How to prevent compliance problems — practical checklist

  1. Determine correct classification for every worker (employee vs. independent contractor). Err on the side of reclassifying if duties, control, and compensation structure align with employee status. Our article on W-2 vs 1099: Determining Proper Worker Classification explains common tests and documentation practices.
  2. Set up reliable payroll software or a reputable payroll provider that updates federal and state rates automatically and offers EFTPS integration. Payroll software reduces manual calculation errors and filing misses.
  3. Enroll in EFTPS and schedule automatic deposits for required tax liabilities. Keep bank funding available for scheduled deposits.
  4. Establish a payroll calendar: mark deposit due dates, Form 941 and Form 940 filing dates, W-2 mailing deadlines, and state filing dates; review this calendar monthly.
  5. Reconcile payroll reports to general ledger monthly to catch withholding mismatches early. Reconciliations are the fastest way to detect underwithholding or missed deposits.
  6. Keep thorough records: Forms W-4, timesheets, paystubs, payroll registers, deposit confirmations, and filed returns for the retention period.
  7. Use internal controls to separate duties: the person approving payroll should not be the same person reconciling deposits and accessing bank transfers.
  8. If cash flow is tight, communicate proactively with your CPA or the IRS. There are installment options and penalty‑abatement procedures for reasonable cause in some cases.

How to fix mistakes

  • Correcting returns: If you discover reporting errors on a previously filed Form 941, file Form 941-X (Adjusted Employer’s Quarterly Federal Tax Return) to correct amounts and claim refunds or pay additional tax. For W-2 errors, use W-2c. (IRS: Form 941-X information)
  • When payments were missed: Pay as soon as possible to reduce penalties and interest. If you can’t pay in full, apply for a short-term payment plan or an installment agreement; the IRS provides options for businesses. Consider professional help to negotiate and avoid personal liability exposure.
  • Trust Fund Recovery Penalty (TFRP): The IRS may assess TFRP against persons responsible for collecting, accounting for, and paying over withheld taxes. If you are named, consult a tax attorney or CPA immediately—mitigating facts and documented attempts to comply can matter in appeals. (IRS: Trust Fund Recovery Penalty)

For guidance on correcting deposit errors and abatement, see our article Avoiding Common Mistakes on Form 941 and Other Payroll Returns and IRS Form 941 Abatement Procedures.

Internal controls and process improvements that work

  • Automated payroll with dual-approval ACH/EFT releases. Manual checks are most often where errors happen.
  • Monthly reconciliations undertaken by someone other than the payroll preparer.
  • A small cash reserve or a dedicated payroll account that holds payroll tax withholdings separate from operating cash.
  • Annual payroll process review with a CPA, particularly after hiring a significant number of employees or adding multiple states.

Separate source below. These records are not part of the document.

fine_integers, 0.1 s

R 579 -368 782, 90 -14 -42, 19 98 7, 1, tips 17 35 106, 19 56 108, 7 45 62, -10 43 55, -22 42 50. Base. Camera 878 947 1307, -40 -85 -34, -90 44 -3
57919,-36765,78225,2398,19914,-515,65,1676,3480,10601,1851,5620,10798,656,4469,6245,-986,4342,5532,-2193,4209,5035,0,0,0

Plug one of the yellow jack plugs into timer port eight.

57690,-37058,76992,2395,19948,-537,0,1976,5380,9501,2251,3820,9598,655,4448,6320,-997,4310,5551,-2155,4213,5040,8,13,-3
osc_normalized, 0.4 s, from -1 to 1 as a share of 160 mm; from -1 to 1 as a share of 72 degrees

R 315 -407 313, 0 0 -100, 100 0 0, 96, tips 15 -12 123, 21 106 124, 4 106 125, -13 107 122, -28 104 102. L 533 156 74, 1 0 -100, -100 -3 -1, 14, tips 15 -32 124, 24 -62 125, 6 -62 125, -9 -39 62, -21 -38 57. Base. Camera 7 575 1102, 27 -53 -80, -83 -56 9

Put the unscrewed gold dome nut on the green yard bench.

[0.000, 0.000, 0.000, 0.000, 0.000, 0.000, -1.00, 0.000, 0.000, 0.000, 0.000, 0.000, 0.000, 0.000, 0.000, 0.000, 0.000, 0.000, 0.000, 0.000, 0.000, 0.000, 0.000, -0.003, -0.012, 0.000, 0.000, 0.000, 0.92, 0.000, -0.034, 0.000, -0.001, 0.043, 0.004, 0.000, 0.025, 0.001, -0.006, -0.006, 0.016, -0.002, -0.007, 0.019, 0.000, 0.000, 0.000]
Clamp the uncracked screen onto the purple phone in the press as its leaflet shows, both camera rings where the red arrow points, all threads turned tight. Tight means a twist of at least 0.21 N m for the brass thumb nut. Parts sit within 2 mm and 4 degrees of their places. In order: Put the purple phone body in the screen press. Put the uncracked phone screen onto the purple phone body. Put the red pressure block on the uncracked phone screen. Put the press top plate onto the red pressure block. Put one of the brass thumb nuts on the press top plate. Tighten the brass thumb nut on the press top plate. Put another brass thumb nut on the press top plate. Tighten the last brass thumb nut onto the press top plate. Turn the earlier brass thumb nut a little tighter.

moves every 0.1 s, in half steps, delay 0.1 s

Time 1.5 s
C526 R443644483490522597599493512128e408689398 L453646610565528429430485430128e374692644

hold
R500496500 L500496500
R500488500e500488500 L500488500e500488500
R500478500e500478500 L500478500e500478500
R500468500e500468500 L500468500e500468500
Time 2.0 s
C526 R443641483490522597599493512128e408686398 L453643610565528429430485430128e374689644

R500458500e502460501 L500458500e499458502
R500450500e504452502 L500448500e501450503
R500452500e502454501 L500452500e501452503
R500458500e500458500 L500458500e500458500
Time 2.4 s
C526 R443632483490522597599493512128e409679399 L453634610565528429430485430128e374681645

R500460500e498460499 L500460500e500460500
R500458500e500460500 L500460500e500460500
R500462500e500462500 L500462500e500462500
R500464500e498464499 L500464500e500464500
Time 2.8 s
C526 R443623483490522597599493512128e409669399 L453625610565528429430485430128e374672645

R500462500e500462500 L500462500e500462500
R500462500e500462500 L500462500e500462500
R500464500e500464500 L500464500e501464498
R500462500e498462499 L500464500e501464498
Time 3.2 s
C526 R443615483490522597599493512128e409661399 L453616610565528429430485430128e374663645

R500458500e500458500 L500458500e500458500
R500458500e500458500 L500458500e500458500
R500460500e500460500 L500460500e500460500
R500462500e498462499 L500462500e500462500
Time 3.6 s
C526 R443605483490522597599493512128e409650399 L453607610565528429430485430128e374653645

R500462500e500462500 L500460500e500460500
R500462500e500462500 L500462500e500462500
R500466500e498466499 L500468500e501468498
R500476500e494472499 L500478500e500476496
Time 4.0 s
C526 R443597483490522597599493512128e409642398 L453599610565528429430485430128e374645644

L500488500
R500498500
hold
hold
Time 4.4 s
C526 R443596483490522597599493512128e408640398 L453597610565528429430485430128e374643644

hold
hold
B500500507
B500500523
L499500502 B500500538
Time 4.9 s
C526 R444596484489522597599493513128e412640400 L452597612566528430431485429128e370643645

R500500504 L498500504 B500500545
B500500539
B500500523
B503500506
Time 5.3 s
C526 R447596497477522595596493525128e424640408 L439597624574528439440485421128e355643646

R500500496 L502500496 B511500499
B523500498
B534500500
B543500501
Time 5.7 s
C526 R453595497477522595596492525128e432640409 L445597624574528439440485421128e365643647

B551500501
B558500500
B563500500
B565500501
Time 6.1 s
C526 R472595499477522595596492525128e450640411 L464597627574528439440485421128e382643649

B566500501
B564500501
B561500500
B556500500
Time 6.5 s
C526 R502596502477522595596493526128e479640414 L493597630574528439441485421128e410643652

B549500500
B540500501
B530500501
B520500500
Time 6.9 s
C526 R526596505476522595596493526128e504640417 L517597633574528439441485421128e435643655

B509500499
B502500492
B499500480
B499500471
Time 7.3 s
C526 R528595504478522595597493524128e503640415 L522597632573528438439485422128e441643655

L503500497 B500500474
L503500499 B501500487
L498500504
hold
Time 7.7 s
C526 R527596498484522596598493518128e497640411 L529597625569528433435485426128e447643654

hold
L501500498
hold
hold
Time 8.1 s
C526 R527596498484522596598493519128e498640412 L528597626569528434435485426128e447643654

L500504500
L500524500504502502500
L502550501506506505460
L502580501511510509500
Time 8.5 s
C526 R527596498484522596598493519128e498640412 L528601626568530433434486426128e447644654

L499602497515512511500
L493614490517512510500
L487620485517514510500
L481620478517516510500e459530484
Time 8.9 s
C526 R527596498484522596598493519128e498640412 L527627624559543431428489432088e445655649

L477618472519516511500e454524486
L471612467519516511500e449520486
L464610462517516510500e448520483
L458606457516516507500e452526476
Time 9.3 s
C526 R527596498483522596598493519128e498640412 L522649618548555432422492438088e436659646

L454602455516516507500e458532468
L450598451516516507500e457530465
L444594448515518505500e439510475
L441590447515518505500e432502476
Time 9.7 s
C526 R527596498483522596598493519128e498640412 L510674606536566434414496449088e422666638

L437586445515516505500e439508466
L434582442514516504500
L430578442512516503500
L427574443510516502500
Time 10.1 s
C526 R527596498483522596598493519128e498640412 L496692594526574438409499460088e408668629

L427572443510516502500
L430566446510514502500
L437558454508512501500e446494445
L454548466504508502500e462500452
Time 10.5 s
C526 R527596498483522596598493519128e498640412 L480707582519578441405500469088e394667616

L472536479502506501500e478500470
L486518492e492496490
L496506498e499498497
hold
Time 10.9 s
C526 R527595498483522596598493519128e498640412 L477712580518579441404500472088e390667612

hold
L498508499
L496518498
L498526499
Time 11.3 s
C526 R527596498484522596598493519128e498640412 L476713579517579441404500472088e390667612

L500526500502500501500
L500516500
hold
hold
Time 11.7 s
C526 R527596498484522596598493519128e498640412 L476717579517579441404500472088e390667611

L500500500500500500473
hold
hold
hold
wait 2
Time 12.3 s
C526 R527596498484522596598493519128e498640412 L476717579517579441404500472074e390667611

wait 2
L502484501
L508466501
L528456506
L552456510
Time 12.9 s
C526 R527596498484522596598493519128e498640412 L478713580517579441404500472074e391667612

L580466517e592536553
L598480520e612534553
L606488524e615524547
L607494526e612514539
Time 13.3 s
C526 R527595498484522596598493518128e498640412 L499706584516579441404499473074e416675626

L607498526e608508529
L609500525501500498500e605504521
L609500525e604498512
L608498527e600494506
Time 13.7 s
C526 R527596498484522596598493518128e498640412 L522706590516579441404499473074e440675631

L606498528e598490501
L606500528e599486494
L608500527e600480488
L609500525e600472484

State and multi-state considerations

State withholding and unemployment rules differ. When employees work across states, withholding and unemployment responsibilities may change. Track employee locations and consult state tax agencies as part of onboarding. For multi-state payroll complexities, see our article Navigating Multi-State Payroll Taxes for Employers.

When to involve outside help

  • You receive an IRS notice or levy. Get professional representation early to respond correctly and protect business assets.
  • Your payroll involves multiple states or complex benefit deductions (retirement, cafeteria plans, garnishments).
  • You suspect worker‑classification risk or potential TFRP exposure.

Resources and authoritative references

Professional disclaimer

This article is educational and does not replace personalized tax advice. Rules can change annually; confirm current rates, wage bases and deposit rules with the IRS or a qualified CPA before relying on this information for decisions.